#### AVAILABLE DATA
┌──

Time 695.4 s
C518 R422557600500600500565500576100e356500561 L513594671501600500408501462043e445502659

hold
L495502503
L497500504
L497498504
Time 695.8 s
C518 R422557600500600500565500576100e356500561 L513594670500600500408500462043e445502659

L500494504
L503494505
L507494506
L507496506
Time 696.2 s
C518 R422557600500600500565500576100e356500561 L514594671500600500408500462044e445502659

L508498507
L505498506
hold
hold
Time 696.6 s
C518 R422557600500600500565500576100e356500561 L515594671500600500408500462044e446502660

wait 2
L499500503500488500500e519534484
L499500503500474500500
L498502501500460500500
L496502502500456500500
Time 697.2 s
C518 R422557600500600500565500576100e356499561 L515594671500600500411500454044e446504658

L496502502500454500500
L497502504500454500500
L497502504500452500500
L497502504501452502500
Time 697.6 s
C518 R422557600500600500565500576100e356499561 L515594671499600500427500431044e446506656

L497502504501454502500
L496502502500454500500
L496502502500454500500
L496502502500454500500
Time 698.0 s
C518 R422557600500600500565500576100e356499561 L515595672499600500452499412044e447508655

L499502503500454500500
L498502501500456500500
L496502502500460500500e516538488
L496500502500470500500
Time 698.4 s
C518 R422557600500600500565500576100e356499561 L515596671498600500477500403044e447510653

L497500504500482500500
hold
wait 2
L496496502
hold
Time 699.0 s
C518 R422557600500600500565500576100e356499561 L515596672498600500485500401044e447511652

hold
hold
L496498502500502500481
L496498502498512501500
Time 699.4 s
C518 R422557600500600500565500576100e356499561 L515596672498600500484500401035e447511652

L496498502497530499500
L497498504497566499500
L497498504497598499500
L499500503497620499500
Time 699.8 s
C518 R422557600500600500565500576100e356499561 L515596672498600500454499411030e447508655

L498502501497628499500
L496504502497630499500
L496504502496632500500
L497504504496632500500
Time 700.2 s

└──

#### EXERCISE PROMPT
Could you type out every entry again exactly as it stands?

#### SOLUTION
Time 695.4 s
C518 R422557600500600500565500576100e356500561 L513594671501600500408501462043e445502659

hold
L495502503
L497500504
L497498504
Time 695.8 s
C518 R422557600500600500565500576100e356500561 L513594670500600500408500462043e445502659

L500494504
L503494505
L507494506
L507496506
Time 696.2 s
C518 R422557600500600500565500576100e356500561 L514594671500600500408500462044e445502659

L508498507
L505498506
hold
hold
Time 696.6 s
C518 R422557600500600500565500576100e356500561 L515594671500600500408500462044e446502660

wait 2
L499500503500488500500e519534484
L499500503500474500500
L498502501500460500500
L496502502500456500500
Time 697.2 s
C518 R422557600500600500565500576100e356499561 L515594671500600500411500454044e446504658

L496502502500454500500
L497502504500454500500
L497502504500452500500
L497502504501452502500
Time 697.6 s
C518 R422557600500600500565500576100e356499561 L515594671499600500427500431044e446506656

L497502504501454502500
L496502502500454500500
L496502502500454500500
L496502502500454500500
Time 698.0 s
C518 R422557600500600500565500576100e356499561 L515595672499600500452499412044e447508655

L499502503500454500500
L498502501500456500500
L496502502500460500500e516538488
L496500502500470500500
Time 698.4 s
C518 R422557600500600500565500576100e356499561 L515596671498600500477500403044e447510653

L497500504500482500500
hold
wait 2
L496496502
hold
Time 699.0 s
C518 R422557600500600500565500576100e356499561 L515596672498600500485500401044e447511652

hold
hold
L496498502500502500481
L496498502498512501500
Time 699.4 s
C518 R422557600500600500565500576100e356499561 L515596672498600500484500401035e447511652

L496498502497530499500
L497498504497566499500
L497498504497598499500
L499500503497620499500
Time 699.8 s
C518 R422557600500600500565500576100e356499561 L515596672498600500454499411030e447508655

L498502501497628499500
L496504502497630499500
L496504502496632500500
L497504504496632500500
Time 700.2 s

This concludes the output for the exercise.